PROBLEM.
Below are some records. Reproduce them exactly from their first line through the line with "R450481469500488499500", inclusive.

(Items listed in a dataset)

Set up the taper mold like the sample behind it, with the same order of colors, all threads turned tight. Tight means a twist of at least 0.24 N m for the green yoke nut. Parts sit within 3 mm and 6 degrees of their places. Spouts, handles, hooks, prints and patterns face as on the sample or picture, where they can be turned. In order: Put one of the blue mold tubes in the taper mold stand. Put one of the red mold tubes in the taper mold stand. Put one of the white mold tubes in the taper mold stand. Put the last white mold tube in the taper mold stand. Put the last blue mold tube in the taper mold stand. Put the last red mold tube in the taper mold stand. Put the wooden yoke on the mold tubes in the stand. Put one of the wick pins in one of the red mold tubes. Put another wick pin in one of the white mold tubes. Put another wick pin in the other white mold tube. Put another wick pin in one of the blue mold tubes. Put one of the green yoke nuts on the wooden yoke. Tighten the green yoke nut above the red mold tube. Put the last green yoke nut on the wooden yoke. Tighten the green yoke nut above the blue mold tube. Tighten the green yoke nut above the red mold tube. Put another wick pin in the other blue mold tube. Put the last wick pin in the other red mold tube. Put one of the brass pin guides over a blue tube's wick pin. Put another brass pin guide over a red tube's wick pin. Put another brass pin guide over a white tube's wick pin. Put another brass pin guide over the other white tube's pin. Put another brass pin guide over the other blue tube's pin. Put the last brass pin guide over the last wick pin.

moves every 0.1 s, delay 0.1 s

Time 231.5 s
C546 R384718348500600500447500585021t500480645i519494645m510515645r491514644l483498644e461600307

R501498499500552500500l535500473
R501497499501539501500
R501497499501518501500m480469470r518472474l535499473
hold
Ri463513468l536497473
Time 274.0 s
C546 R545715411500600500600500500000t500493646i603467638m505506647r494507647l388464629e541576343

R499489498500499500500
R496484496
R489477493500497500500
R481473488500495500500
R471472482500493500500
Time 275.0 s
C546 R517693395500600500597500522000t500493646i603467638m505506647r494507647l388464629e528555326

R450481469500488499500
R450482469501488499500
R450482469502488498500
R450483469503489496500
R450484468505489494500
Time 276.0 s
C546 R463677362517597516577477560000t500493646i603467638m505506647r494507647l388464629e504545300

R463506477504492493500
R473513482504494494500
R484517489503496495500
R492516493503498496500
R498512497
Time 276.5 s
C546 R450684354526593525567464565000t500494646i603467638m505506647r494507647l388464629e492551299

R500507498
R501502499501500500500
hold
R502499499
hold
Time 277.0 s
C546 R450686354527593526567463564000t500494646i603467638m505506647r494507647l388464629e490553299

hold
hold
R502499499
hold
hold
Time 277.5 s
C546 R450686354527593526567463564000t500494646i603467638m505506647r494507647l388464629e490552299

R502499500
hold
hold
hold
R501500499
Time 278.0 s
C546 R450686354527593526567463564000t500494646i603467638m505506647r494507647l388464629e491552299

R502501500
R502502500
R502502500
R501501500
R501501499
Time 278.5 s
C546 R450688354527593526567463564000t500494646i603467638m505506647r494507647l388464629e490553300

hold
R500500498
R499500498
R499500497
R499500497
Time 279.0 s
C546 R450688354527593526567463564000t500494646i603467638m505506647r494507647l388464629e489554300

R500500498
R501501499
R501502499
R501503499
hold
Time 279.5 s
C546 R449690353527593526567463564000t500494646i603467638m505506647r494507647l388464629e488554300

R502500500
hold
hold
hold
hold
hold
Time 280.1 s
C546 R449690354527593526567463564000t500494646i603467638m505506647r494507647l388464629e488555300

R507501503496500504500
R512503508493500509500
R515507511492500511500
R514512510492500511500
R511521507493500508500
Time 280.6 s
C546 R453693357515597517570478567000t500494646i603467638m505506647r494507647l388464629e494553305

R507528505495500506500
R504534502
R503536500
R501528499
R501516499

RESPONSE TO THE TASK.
Set up the taper mold like the sample behind it, with the same order of colors, all threads turned tight. Tight means a twist of at least 0.24 N m for the green yoke nut. Parts sit within 3 mm and 6 degrees of their places. Spouts, handles, hooks, prints and patterns face as on the sample or picture, where they can be turned. In order: Put one of the blue mold tubes in the taper mold stand. Put one of the red mold tubes in the taper mold stand. Put one of the white mold tubes in the taper mold stand. Put the last white mold tube in the taper mold stand. Put the last blue mold tube in the taper mold stand. Put the last red mold tube in the taper mold stand. Put the wooden yoke on the mold tubes in the stand. Put one of the wick pins in one of the red mold tubes. Put another wick pin in one of the white mold tubes. Put another wick pin in the other white mold tube. Put another wick pin in one of the blue mold tubes. Put one of the green yoke nuts on the wooden yoke. Tighten the green yoke nut above the red mold tube. Put the last green yoke nut on the wooden yoke. Tighten the green yoke nut above the blue mold tube. Tighten the green yoke nut above the red mold tube. Put another wick pin in the other blue mold tube. Put the last wick pin in the other red mold tube. Put one of the brass pin guides over a blue tube's wick pin. Put another brass pin guide over a red tube's wick pin. Put another brass pin guide over a white tube's wick pin. Put another brass pin guide over the other white tube's pin. Put another brass pin guide over the other blue tube's pin. Put the last brass pin guide over the last wick pin.

moves every 0.1 s, delay 0.1 s

Time 231.5 s
C546 R384718348500600500447500585021t500480645i519494645m510515645r491514644l483498644e461600307

R501498499500552500500l535500473
R501497499501539501500
R501497499501518501500m480469470r518472474l535499473
hold
Ri463513468l536497473
Time 274.0 s
C546 R545715411500600500600500500000t500493646i603467638m505506647r494507647l388464629e541576343

R499489498500499500500
R496484496
R489477493500497500500
R481473488500495500500
R471472482500493500500
Time 275.0 s
C546 R517693395500600500597500522000t500493646i603467638m505506647r494507647l388464629e528555326

R450481469500488499500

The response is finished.